- Topham
- This is an English locational surname of pre medieval origins. The village of Topham is near the town of Snaith in East Yorkshire, and it from here that all nameholders are understood to have originated. The translation of the village name and the subsequent surname is open to conjecture, but it seem likely that it was an amalgamation and shortform of the Danish-Viking word 'throp or thorpe', very common in the area, as a prefix onto the original Olde English pre 7th century 'ham'. If this is the case then both elements of the name have the same meaning of 'a farm or outlying place'. Alternative suggestions are that the prefix could be either the popular personal name of the period 'Toppa', or it could be literally descriptively locational to give 'top farm' or as in the village of Topcliffe also in Yorkshire, 'top of the cliff'. Locational surnames are by their very nature, 'from' names.
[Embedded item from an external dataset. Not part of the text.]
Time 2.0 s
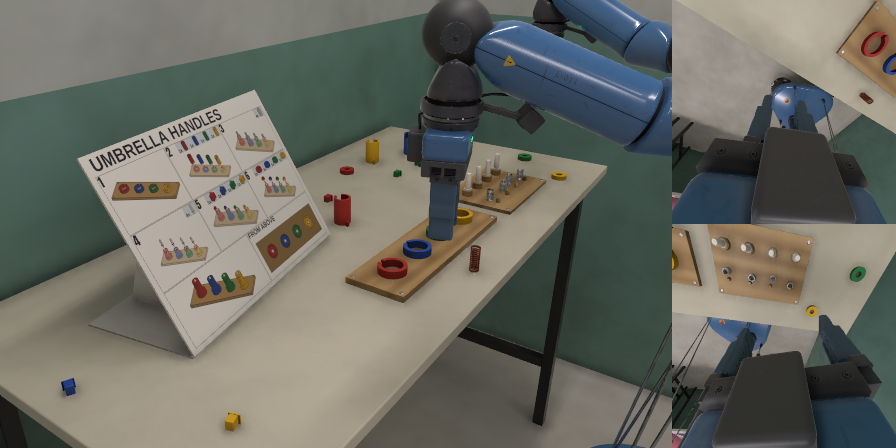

That is to say that they were usually given to people who had left their original homes and moved elsewhere. The easiest form of identification of a 'stranger' in the small communities of the medieval period, was to call him or sometimes her, by the name of the place from whence they came. The surname is widely recorded throughout Yorkshire originally in the spellings of Topham and Toppham, although the latter spelling as in the recording of Johannis Toppham of Ripon on November 13th 1597, now seems to be extinct. Other recordings are those of Ellen Topham who married Christopher Smith at Pateley Bridge, West Yorkshire, on February 7th 1585, and William Topham, a witness at the church of St Michael-le-Belfry, York on December 21st 1604.
Surnames reference. 2013.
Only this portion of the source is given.